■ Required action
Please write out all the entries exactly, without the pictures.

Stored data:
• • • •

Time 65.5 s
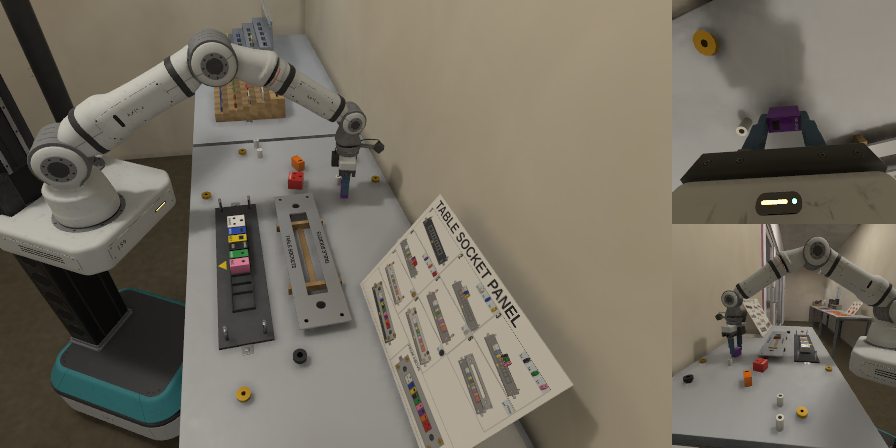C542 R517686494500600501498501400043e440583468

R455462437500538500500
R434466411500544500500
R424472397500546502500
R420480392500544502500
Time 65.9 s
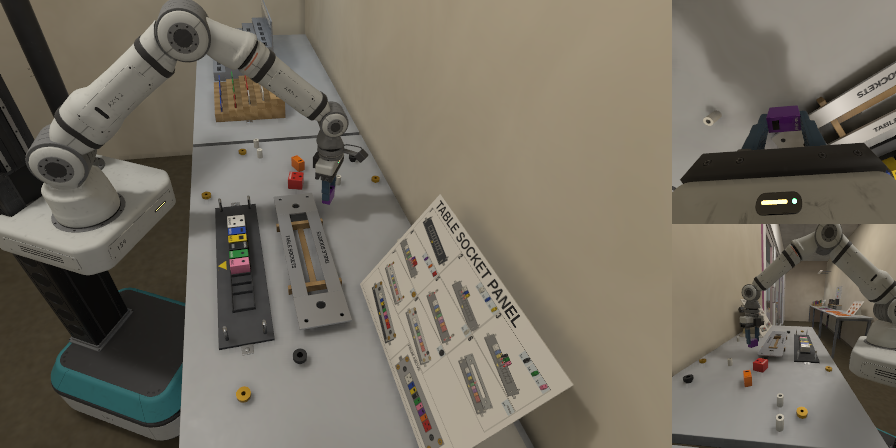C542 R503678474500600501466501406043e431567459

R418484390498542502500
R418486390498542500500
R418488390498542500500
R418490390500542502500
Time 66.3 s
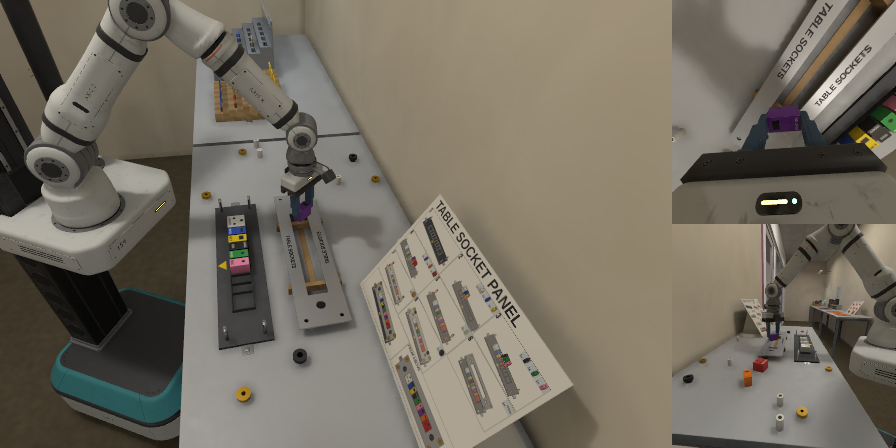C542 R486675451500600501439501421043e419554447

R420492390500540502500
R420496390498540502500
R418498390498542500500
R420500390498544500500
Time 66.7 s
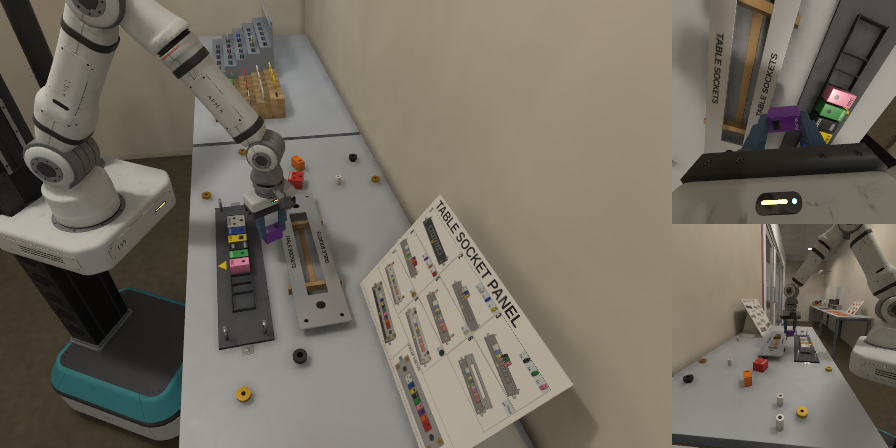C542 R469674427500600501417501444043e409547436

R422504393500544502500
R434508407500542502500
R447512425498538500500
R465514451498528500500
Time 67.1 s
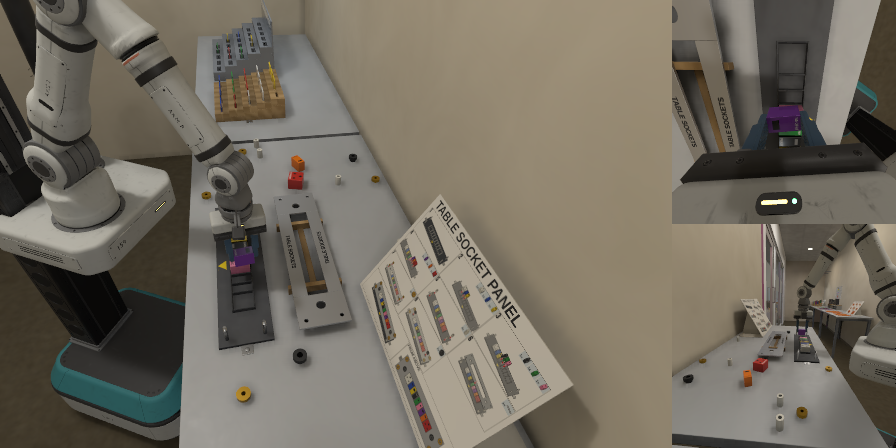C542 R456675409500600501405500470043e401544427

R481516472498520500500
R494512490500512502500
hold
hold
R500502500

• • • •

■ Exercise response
Time 65.5 s
C542 R517686494500600501498501400043e440583468

R455462437500538500500
R434466411500544500500
R424472397500546502500
R420480392500544502500
Time 65.9 s
C542 R503678474500600501466501406043e431567459

R418484390498542502500
R418486390498542500500
R418488390498542500500
R418490390500542502500
Time 66.3 s
C542 R486675451500600501439501421043e419554447

R420492390500540502500
R420496390498540502500
R418498390498542500500
R420500390498544500500
Time 66.7 s
C542 R469674427500600501417501444043e409547436

R422504393500544502500
R434508407500542502500
R447512425498538500500
R465514451498528500500
Time 67.1 s
C542 R456675409500600501405500470043e401544427

R481516472498520500500
R494512490500512502500
hold
hold
R500502500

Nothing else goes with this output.